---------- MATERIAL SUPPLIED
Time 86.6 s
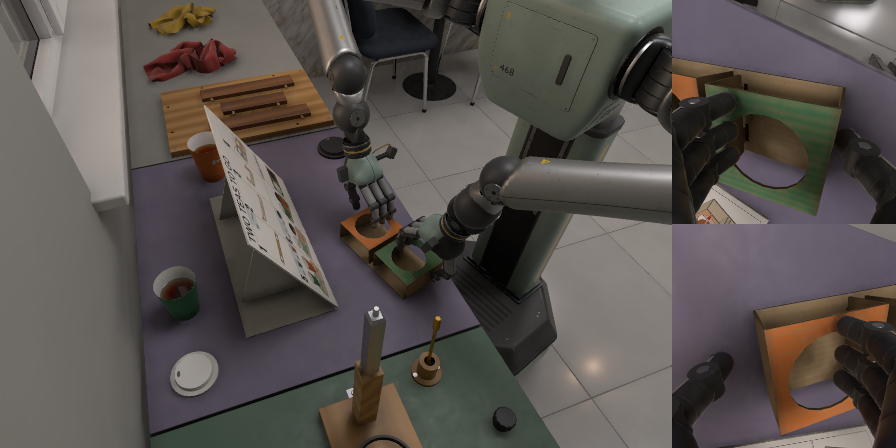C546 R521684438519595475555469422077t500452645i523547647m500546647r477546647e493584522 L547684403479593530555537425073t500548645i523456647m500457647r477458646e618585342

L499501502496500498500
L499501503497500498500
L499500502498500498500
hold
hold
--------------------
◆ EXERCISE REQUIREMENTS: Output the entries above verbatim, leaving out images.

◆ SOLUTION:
Time 86.6 s
C546 R521684438519595475555469422077t500452645i523547647m500546647r477546647e493584522 L547684403479593530555537425073t500548645i523456647m500457647r477458646e618585342

L499501502496500498500
L499501503497500498500
L499500502498500498500
hold
hold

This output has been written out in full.